The current paper relates examination of FedEx current strategy in international freight forwarding business. FedEx is a company operating in the transportation market since 1973. The company succeeded to develop a significant competitive advantage due to unique resources available at that time. The strategy used in the past provided FedEx with a leadership position in the transportation market. At the present time FedEx faced the issue of development of corporate strategy that could be explored in future since the company is comparatively new to the international market (Hiriyappa, 2010). Now FedEx is seeking new opportunities for further growth. However, the strategy used by the company in the international market was not successful and the competitive environment has recently become tough. Therefore, the company needs to analyze its current strategy in order to find sources of further development in the international freight market (Kossowski, 2003).

Company Overview

FedEx is the company operating in package delivery industry since 1973. The company provides national and international transportation and e-commerce services. At the present time FedEx occupies four segments, namely: FedEx Ground, FedEx Express, FedEx Services, and FedEx Freight. FedEx Express service specializes in international trade including custom brokerage, global ocean and air freight forwarding, and provides supply chain solutions. This brand provides fast delivery over a globe within 1-3 days. FedEx serves the markets that generate about 90% of global domestic product. The services provided by the company include door-to-door delivery of products, money-back guarantee, and custom-shared service. It has 58, 400 locations, owns 660 aircraft and 52, 400 specialized vehicles (FedEx, 2012).
FedEx Ground segment specializes in delivery of business-to-consumer packages cooperating with USPS. It focuses on small-package market weighing up to 150 pounds. It provides services to all population located in the USA for the distance up to 400 miles. FedEx Ground operates a distribution system of 525 facilities with 33 hubs. It conducts its operations using 30, 770 owner-operated vehicles and 35, 000 own trailers (FedEx, 2012).

FedEx Trade Networks offers international trade services as well as FedEx Express. It also provides custom clearance service for FedEx Express hub facilities and international advisory service. It also involves using Global Trade Data – a tool allowing the customers to trace imports movement. Also, FedEx Trade Networks assists anti-terrorism programs and publishes custom duty information for more than 180 custom areas of the world (FedEx, 2012).

FedEx Supply Chain offers a range of comprehensive supply chain solutions for its customers leveraging FedEx information technology. The company also provides critical logistics information, temperature-control of cargo delivered with the help of the company, and transportation management through a network of own and controlled resources.

FedEx SmartPost specializes in consolidation and delivery of large quantities of low-weighted packages. The company has its own website where tracing cargo service is available.

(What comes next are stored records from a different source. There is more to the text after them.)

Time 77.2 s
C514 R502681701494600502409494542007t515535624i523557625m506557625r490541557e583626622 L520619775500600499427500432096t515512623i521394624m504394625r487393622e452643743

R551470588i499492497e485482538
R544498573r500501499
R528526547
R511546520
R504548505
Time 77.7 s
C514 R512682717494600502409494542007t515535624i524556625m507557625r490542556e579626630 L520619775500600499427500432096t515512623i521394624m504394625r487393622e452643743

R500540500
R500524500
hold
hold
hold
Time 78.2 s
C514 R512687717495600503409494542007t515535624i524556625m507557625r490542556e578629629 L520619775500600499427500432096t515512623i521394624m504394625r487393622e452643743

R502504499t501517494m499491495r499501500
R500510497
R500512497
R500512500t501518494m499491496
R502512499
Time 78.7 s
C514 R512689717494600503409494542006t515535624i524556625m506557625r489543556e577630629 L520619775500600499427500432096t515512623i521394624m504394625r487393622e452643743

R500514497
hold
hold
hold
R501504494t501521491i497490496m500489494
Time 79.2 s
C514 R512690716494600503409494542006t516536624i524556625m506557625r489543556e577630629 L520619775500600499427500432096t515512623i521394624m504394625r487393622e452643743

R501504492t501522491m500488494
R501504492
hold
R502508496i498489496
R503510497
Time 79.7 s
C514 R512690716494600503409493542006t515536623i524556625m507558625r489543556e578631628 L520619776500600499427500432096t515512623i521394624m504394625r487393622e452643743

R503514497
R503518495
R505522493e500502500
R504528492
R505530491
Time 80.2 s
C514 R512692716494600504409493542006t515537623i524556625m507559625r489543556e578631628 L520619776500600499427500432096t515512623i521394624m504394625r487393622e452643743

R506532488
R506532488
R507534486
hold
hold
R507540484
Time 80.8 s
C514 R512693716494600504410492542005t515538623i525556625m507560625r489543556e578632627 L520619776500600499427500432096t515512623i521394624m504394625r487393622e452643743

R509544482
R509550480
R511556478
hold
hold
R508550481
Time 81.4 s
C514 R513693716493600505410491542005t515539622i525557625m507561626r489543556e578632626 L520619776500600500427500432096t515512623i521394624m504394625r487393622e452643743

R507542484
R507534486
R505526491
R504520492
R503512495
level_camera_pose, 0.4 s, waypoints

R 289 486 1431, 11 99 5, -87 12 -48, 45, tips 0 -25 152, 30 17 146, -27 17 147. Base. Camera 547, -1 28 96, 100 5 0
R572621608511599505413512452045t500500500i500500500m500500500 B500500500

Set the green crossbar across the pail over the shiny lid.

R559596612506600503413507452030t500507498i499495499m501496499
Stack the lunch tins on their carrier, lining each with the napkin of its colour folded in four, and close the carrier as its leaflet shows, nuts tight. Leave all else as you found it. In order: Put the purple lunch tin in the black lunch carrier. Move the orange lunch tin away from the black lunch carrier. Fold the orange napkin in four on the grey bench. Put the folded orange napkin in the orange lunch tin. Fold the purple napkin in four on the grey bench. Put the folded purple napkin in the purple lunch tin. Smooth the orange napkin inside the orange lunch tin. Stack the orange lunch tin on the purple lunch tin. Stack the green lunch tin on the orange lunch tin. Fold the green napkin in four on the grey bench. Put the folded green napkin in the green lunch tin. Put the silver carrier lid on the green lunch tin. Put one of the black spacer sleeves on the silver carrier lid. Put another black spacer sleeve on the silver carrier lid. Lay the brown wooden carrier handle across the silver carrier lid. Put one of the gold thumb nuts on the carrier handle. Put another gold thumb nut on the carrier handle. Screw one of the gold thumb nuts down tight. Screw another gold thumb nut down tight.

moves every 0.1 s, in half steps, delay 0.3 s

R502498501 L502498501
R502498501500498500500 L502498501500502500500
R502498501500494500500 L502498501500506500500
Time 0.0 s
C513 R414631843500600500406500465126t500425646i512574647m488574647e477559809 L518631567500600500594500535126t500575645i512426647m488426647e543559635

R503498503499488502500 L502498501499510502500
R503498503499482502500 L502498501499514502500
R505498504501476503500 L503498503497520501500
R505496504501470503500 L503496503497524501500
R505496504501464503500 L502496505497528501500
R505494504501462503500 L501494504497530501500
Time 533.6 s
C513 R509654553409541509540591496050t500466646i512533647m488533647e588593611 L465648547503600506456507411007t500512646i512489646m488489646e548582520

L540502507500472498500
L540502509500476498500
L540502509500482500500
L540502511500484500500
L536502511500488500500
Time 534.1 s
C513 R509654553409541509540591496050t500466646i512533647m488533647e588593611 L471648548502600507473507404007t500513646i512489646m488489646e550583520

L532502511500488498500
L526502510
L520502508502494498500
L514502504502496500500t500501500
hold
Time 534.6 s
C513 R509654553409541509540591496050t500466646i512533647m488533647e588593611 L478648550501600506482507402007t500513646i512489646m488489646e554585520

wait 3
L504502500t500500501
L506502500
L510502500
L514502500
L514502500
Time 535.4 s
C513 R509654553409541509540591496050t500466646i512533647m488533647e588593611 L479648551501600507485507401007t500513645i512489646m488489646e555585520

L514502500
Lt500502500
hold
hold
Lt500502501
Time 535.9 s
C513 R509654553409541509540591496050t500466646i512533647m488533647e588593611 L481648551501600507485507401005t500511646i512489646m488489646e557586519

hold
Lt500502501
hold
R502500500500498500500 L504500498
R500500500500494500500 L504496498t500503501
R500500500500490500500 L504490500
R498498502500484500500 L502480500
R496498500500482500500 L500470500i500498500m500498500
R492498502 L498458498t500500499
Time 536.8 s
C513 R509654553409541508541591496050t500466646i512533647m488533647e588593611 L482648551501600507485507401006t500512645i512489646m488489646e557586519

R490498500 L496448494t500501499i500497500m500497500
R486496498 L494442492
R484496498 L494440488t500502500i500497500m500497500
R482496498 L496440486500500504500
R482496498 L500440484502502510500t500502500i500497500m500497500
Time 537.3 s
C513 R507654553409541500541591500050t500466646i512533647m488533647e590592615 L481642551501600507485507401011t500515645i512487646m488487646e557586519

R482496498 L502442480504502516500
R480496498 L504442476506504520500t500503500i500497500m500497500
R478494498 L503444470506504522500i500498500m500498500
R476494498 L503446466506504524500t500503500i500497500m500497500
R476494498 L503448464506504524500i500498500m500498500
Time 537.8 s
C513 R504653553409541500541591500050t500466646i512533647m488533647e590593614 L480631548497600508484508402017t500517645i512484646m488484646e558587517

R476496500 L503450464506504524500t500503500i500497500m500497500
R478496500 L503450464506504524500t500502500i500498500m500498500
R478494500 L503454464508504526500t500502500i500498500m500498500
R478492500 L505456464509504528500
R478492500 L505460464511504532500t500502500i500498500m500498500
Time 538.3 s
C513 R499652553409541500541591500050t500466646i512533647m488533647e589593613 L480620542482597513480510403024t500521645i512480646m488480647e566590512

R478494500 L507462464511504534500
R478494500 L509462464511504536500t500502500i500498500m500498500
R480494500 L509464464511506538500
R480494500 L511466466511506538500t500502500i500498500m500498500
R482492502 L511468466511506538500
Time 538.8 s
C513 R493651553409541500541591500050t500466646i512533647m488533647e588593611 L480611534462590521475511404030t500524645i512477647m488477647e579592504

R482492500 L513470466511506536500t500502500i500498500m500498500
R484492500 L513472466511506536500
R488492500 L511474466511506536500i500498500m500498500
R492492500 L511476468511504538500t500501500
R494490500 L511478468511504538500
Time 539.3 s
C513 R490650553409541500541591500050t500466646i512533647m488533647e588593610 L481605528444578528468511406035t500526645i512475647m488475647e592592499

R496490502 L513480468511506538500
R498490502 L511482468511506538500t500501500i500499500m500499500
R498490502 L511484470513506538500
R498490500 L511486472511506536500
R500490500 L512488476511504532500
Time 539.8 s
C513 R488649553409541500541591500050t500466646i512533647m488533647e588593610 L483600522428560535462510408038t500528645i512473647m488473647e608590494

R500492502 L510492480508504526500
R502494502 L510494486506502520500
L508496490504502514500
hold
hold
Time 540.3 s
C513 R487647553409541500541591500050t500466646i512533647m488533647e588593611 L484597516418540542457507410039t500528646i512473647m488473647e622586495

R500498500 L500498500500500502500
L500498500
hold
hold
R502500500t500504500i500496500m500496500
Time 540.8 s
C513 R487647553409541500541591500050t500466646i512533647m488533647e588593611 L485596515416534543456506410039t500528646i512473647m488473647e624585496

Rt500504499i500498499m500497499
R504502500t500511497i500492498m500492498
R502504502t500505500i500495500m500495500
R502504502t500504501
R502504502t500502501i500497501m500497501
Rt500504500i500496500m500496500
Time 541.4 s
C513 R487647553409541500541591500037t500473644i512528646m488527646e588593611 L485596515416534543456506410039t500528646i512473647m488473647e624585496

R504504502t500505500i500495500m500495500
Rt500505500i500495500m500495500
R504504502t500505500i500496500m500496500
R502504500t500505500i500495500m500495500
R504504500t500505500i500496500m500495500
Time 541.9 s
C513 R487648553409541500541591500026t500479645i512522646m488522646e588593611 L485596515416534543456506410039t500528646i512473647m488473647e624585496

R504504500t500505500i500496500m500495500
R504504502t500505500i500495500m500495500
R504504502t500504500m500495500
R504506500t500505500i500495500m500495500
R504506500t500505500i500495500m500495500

In this paper FedEx Trade Networks will be considered since this branch of the company offers international freight services.

FedEx Strategic History

FedEx succeeded to maintain strong competitive advantage in the past using its resource-based competitive advantage. Previously, the company used differentiation strategy: it offered fast delivery at a reasonable cost. The competitive advantage developed in the beginning of 21st century still keeps the company in a leadership position relatively to its competitors.

Currently, FedEx is positioned nearly to the middle cost advantage side of the generic strategy matrix. FedEx holds the same position in the target scope. The current strategy can be described as a combination of focus and differentiation strategy. The company emphasizes on unique services offered to the customers, such as warehousing. On-site repairs are also a unique competitive advantage of the company. FedEx derives profits from providing services to a large number of industries while performing a moderate amount of tasks that are divergent. The prices for the services provided by the company are moderate. The company also takes full advantage of economies of scales (David, 2011).

However, FedEx is not focused on the quality of services delivered. UPS constitutes to pose a significant competition to the company. FedEx and UPS compete in the same field having similar key resources and providing similar services for their customers. FedEx is currently using stuck in the middle strategy (Kossowski, 2003).

FedEx succeeded to expand to the international market. However, the strategy of the company was not very successful. At the late 90’s the company entered China emerging market and captured 20% of it in comparison to 35% served by DHL. At the same time international division reported loss because expanding the new market appeared to be costly. In addition, FedEx acquired Flying Tiger; the cost of repair of these aircrafts was high. Another problem was that the company aimed to implement the same strategy it explored in the domestic market. In addition, the company failed to cope with diversity in cultures (David, 2011).

In the European market the situation was even more disappointing: the share of market captured by FedEx in the Europe was about 1% while DHL succeeded to win 14% of the market; UPS – 6%; TNT – 8% (Kossowski, 2003).

FedEx Generic Strategy

According to Porter (1998), the company can utilize generic strategies to obtain competitive advantage. Depending on competitive environment and other factors influencing the company activity the strategies are divided into cost leadership, differentiation, focus, and stuck in the middle strategies.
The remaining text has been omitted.